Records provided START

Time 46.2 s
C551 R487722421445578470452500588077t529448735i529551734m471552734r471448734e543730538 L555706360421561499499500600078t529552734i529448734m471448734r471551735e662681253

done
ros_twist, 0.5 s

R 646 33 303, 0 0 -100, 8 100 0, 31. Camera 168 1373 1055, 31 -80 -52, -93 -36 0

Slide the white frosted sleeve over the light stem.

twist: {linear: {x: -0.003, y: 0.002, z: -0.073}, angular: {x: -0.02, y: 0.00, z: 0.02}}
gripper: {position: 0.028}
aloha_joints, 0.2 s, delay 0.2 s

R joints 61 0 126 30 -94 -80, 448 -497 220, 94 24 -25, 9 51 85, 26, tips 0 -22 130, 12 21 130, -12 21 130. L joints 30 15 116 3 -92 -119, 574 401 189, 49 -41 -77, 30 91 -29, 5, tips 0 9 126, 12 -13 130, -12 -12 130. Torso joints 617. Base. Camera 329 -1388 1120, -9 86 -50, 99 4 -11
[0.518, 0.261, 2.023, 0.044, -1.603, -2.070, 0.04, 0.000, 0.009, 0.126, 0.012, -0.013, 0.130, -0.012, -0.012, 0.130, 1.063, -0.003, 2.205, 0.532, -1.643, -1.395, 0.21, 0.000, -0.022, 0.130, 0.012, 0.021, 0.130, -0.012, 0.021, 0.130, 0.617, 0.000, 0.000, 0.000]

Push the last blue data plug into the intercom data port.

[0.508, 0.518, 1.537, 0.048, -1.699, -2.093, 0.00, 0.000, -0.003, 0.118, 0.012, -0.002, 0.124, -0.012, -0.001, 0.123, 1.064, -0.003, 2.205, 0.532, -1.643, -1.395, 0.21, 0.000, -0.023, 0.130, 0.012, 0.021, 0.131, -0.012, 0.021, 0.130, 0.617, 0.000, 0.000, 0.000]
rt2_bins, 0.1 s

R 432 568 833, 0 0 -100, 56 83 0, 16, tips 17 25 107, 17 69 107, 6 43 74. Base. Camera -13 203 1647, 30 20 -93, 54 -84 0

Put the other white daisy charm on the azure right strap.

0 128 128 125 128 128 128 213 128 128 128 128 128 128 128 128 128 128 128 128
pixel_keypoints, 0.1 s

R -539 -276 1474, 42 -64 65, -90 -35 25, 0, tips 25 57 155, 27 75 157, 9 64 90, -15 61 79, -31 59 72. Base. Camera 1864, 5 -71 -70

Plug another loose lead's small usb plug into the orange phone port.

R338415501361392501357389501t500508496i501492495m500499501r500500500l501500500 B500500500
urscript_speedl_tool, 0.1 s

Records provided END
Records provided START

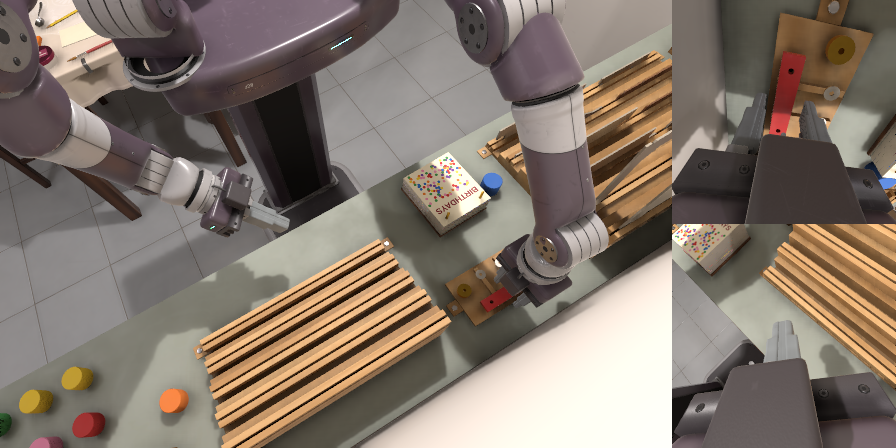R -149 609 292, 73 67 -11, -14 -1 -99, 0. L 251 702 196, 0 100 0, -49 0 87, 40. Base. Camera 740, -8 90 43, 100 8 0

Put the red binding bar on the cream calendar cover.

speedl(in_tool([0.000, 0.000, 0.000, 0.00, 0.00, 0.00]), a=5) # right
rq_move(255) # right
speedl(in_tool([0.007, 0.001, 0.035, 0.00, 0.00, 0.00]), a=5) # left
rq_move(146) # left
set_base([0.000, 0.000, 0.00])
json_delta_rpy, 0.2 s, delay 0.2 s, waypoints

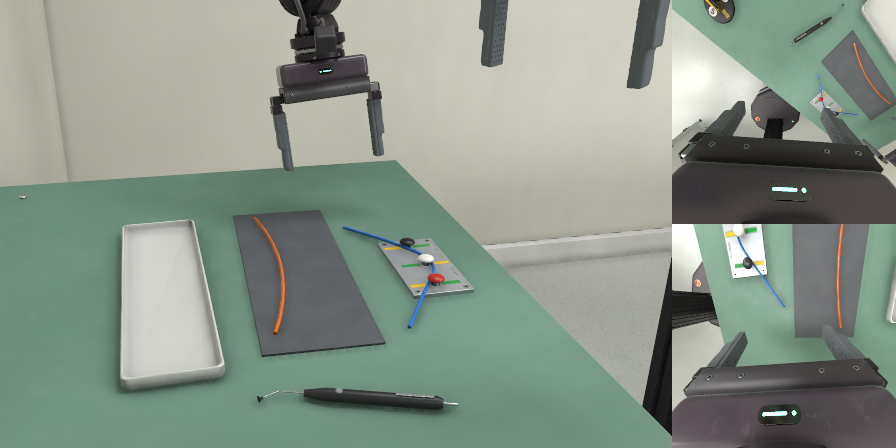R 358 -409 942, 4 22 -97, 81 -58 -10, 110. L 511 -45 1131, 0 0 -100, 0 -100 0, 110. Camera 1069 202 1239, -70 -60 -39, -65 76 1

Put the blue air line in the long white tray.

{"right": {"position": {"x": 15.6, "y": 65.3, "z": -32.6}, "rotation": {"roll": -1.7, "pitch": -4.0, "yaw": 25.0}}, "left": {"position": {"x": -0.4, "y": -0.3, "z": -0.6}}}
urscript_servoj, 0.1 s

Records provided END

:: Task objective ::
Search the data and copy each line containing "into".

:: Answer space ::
Push the last blue data plug into the intercom data port.
Plug another loose lead's small usb plug into the orange phone port.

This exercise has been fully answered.